Démocratie ou médiocratie, nous avons le choix !
La progression de la délinquance des mineurs suscite des discours politiques partisans et contradictoires. Ils témoignent de la déliquescence de notre fonctionnement démocratique, dont Pierre Rosanvalon parle dans son dernier livre, « La contre-démocratie ». Entre des médiocrates, manipulateurs d’opinion, et des démocrates, organisateurs du vécu commun, nous allons devoir choisir en 2007...
Nous sommes encore nombreux à croire aux déclarations rassurantes des responsables politiques à propos de la maîtrise de la délinquance. Pourtant, les vols avec violences ont augmenté de 120 % entre 1990 et 2005, dont plus 5 % entre 2004 et 2005, pour atteindre 118 000 actes par an. L’accroissement de la délinquance des mineurs est aussi significatif (+ 12 % entre 2000 et 2005). Cette dernière année, la police a enquêté sur 194 000 jeunes, ce qui est relativement peu par rapport aux 8 millions de 13/25 ans. (1)
A l’époque du développement du progrès scientifique et technologique, du bien-être consumériste et des profits records des entreprises du CAC 40, quelque chose ne tourne donc pas rond ! Pourquoi tant d’incivilités, de vandalisme, d’émeutes ou d’actes délictueux, alors que le travail et le respect d’un minimum de règles communes permettent de profiter de bienfaits de ce monde ? Pourquoi tant de jeunes, de milieux essentiellement défavorisés, sont-ils en rupture de liens sociaux usuellement admis ?

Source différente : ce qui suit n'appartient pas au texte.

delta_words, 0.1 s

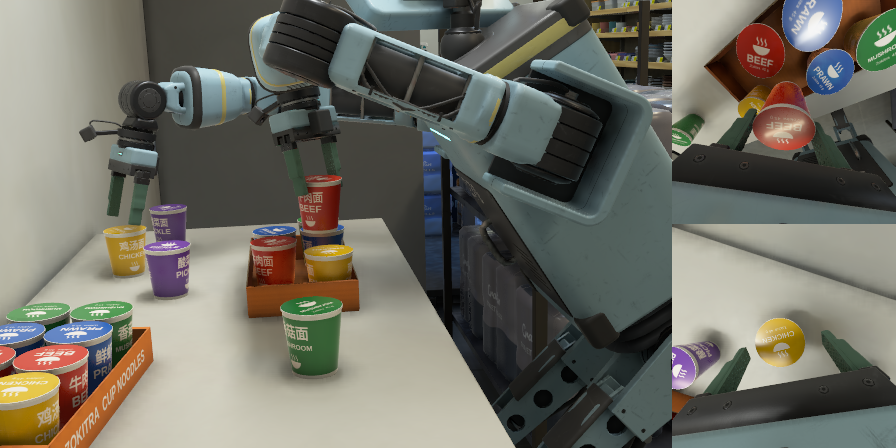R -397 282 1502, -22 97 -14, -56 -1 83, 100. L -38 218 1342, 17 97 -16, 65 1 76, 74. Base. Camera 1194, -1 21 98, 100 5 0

Des réponses nous sont proposées par diverses personnalités responsables des territoires perturbés : la faute de magistrats débordés ou laxistes, le manque de moyens de la justice et de la police qui n’a élucidé que 11 % de la délinquance de la voie publique en 2005, les familles qui baisseraient les bras face à leurs enfants trublions, les professeurs qui négligeraient leur mission. Bref, que et qui devons-nous croire ? Chacun se rejette la responsabilité de situations qui, de près ou de loin, nous concernent pourtant tous. En effet, d’une part nous pourrions un jour ou l’autre être agressé, d’autre part nous payons des impôts qui servent à prévenir ou à lutter contre cette délinquance.
Mon voisin, sûr de son jugement, n’a pas hésité à reprendre ces allégations en souhaitant l’élection d’un homme aux convictions affirmées et à la poigne vigoureuse. Devant tant d’assurance, je lui demandais ce qui lui permettait d’affirmer que la délinquance en Seine-Saint-Denis découlait des carences de la justice. Il se contenta de me citer le journal télévisé. Et il acquiesça à l’idée que, pour en discuter sereinement, il aurait fallu comparer le bilan officiel du fonctionnement du Tribunal de Bobigny à celui de tribunaux similaires.
Je lui parlais ensuite d’un journaliste de France-Inter qui estimait dernièrement que certains politiciens, aux intentions à peine voilées, cherchaient à séduire l’opinion publique en attaquant les institutions. En d’autres temps, avec une stratégie à peine différente, certains candidats électoraux n’avaient-ils pas atteint leur objectif en manipulant sciemment l’opinion avec un sentiment confus d’insécurité ? Mon voisin consentit que la déstabilisation politicienne des institutions, déjà mises à mal par l’évolution socio-économique nationale et internationale, était une erreur. La défiance grandissante, le repli individualiste ou communautaire et la confusion dans les perspectives d’avenir n’en seraient que renforcés, au détriment d’un courage collectif face à des réformes reconnues nécessaires par une large majorité.
Alors, devons-nous continuer de croire aux discours politiques dominants quand ceux-ci critiquent et condamnent sans explication sensée ? La démagogie ne fait pas honneur à l’idée d’une démocratie responsable. Avec Pierre Rosanvalon, du Collège de France (2), dénonçons ce glissement nuisible d’une démocratie de projet vers une démocratie d’opinion. Cette médiocratie populiste ne nous permettra pas de relever les défis présents et futurs, car elle conforte des idées simplistes et divise, là où nous devrions nous serrer les coudes. Des médiocrates manipulateurs d’opinion ou des démocrates organisateurs de nos droits et nos devoirs, qui souhaitons-nous vraiment élire pour nous coordonner et nous représenter à partir de 2007 ?
(1) Entretien avec Didier Peyrat, magistrat, dans Le Monde du 10/11 septembre 2006
(2) Entretien avec Pierre Rosanvalon, Les Matins de France Culture le 25 septembre 2006, auteur du livre La contre-démocratie ( Seuil).